The cost of a four-year nursing degree will increase $1250, from $26,550 to $27,800, while Arts students will pay $700 more, from $19,700 to $20,400, according to the government.

For a science student, the fee hike will mean their degree will jump from $28,100 to $29,100, and for someone studying teaching, they’ll pay $27,800, an increase of $1250.

Senator Birmingham said taxpayers should benefit from the “efficiencies” brought about by surging enrolment numbers and the use of new technologies.

“At a time of major budget pressures, which the higher education sector in terms of funding growth afforded to it have contributed to, taxpayers should expect to share in efficiencies that have been realised by largely taxpayer-funded institutions.”

The overhaul is expected to boost the budget bottom line by $2.8 billion over four years. The government’s previous plan – fee deregulation and a 20 per cent cut to uni funding – would have saved $3.2 billion.

The HELP system is something the government has its eye on as part of its anti-debt drive. HELP debt is now $52 billion which is almost 10 per cent of the the federal government’s $555 billion debt load.

Tertiary education has been a battleground since the Abbott government came to power in 2013. It planned a 20 per cent cut to tertiary funding which was never legislated and plans to allow unis to set their own fees also foundered.

But the government senses fat in the tertiary system and sent consultants Deloitte Access Economics to find out.
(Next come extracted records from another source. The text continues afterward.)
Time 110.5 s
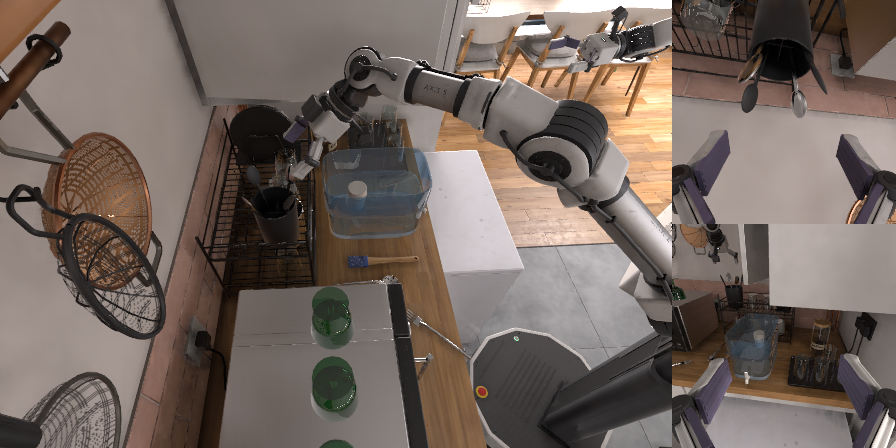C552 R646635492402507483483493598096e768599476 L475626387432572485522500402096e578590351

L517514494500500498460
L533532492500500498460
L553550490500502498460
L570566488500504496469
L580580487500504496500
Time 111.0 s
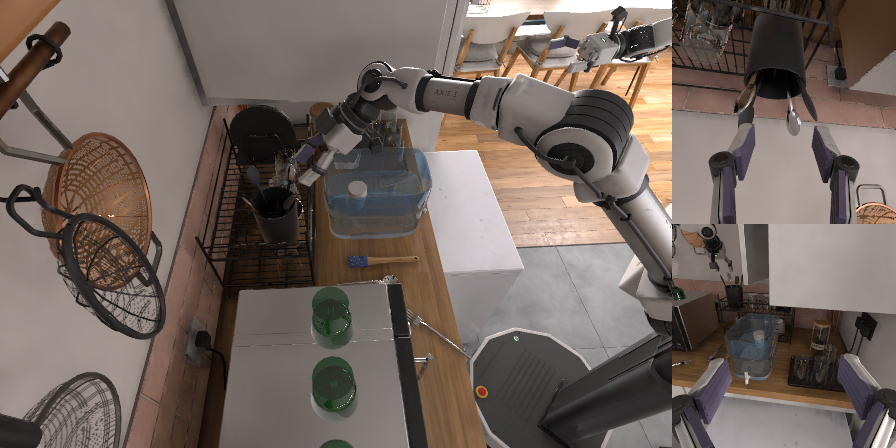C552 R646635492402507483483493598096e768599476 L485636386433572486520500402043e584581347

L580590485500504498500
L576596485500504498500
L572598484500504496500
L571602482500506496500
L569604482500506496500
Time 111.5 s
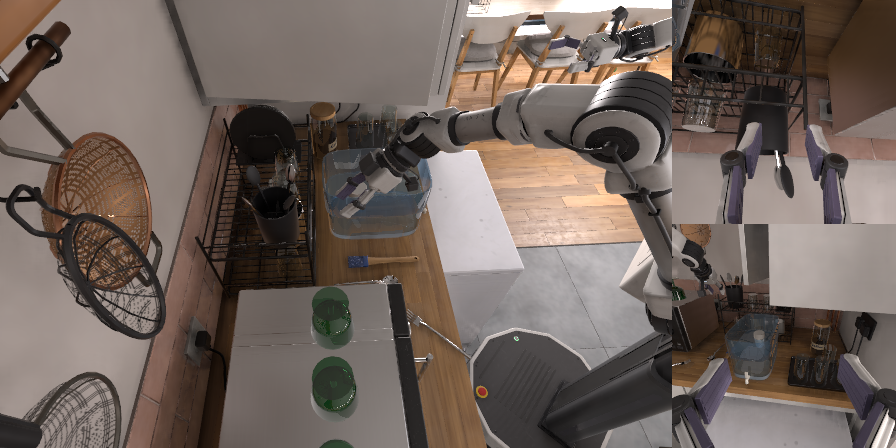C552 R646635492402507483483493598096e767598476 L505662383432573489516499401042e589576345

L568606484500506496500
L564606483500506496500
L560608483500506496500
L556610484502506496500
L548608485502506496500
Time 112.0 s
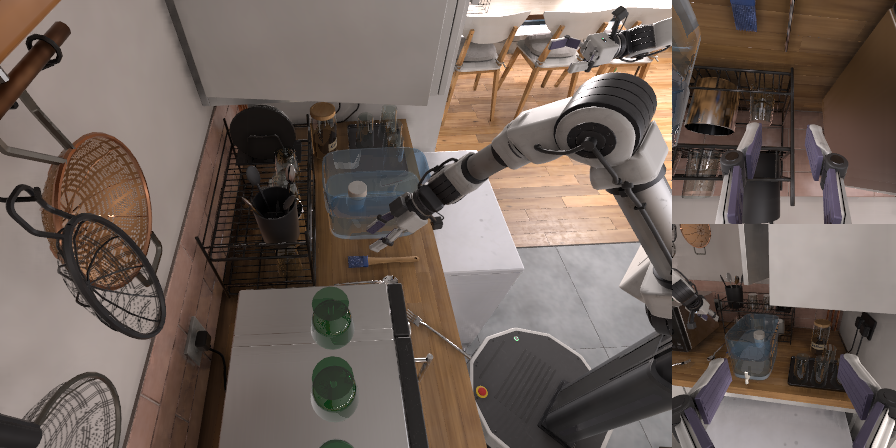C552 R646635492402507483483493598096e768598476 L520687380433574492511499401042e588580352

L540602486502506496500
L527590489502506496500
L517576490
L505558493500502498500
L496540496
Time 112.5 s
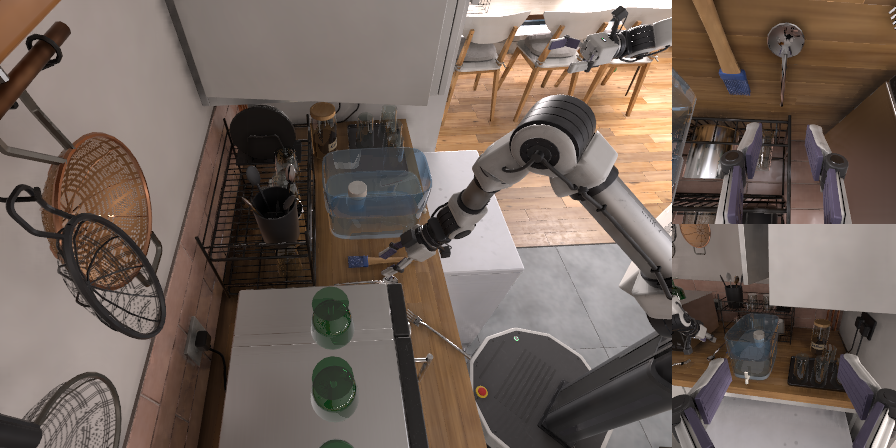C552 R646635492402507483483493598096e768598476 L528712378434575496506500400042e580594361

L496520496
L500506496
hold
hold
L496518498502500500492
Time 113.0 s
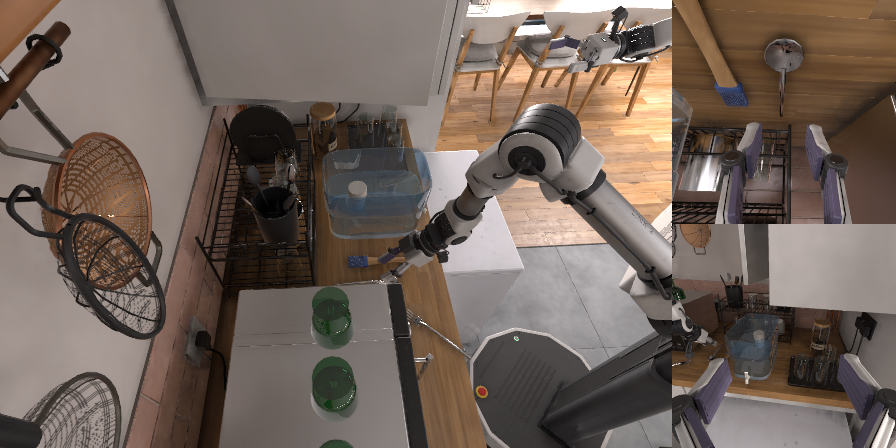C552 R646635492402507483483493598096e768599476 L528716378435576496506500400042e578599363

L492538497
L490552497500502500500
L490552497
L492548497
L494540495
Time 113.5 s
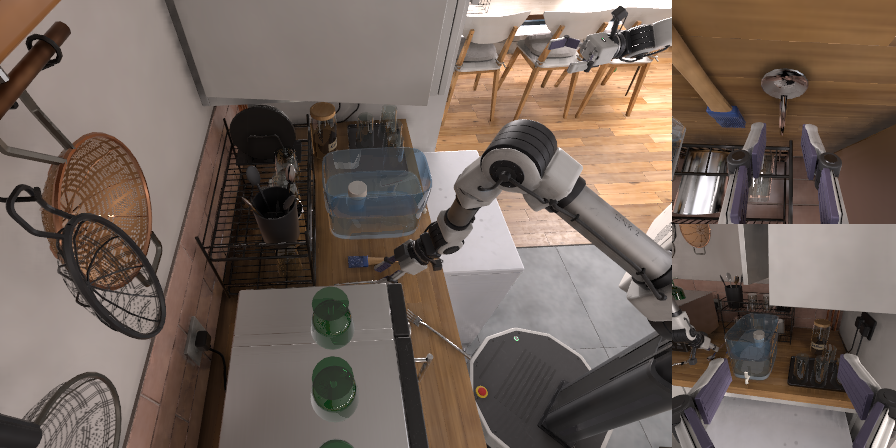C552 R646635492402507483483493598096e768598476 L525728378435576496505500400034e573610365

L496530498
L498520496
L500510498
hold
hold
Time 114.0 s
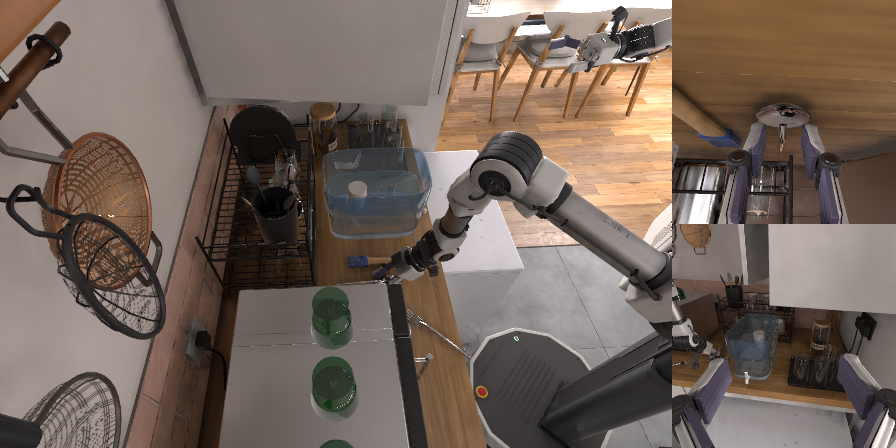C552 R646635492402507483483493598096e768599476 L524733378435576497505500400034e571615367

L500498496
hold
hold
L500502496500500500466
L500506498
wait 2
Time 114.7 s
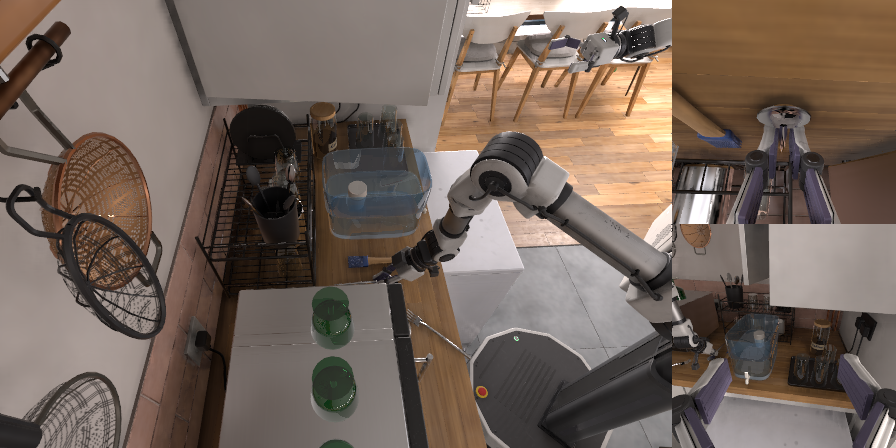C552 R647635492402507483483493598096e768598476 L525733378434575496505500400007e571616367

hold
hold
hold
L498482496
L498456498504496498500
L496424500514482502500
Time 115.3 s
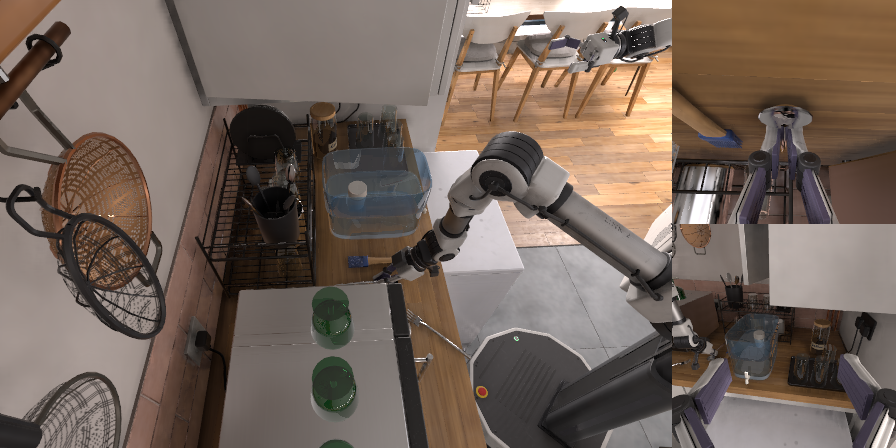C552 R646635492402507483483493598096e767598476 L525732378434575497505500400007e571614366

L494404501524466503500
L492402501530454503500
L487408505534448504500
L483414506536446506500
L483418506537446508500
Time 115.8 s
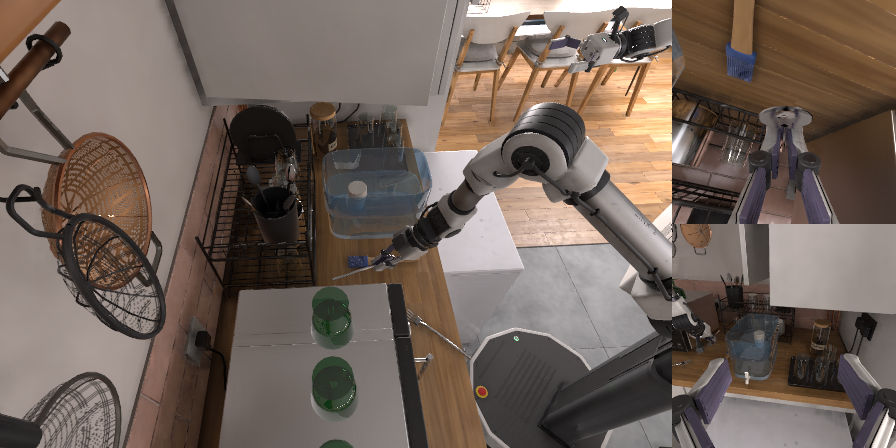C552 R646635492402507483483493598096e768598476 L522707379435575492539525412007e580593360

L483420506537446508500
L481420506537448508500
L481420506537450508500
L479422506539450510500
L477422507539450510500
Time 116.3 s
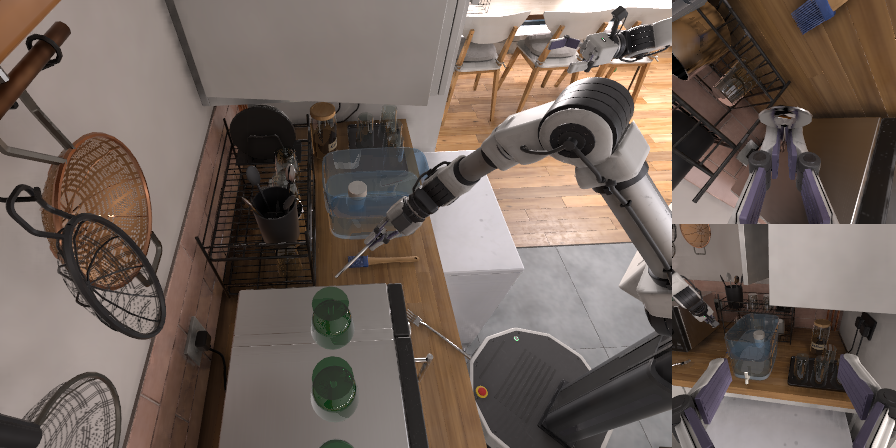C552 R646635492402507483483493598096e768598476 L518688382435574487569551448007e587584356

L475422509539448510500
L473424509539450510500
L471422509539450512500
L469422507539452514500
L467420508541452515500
Deloitte’s report says that between 2010 and 2015 uni costs rose 9.5 per cent while uni funding per student rose 15 per cent.

The universities in Deloitte’s survey earned $28.1 billion in 2015 and the government kicked in another $16.3 billion, giving them an operating margin over expenses of 6.1 per cent.

Some of that difference is what Treasurer Scott Morrison is gunning for but to many observers the figures he’s relying on don’t paint the true picture.

“This is a return to the 2014 budget of Tony Abbott, the $100 000 university degrees,” Labor’s education spokeswoman Tanya Plibersek said.

“The supposed improvement in university finances has al been done at the cost of students and staff,” said Jeannie Rae, president of the National Tertiary Education Union.

“There has been an increase in class sizes of 70 per cent in some courses.

“Classes are bigger and there is less of them. Students are paying more and getting less.”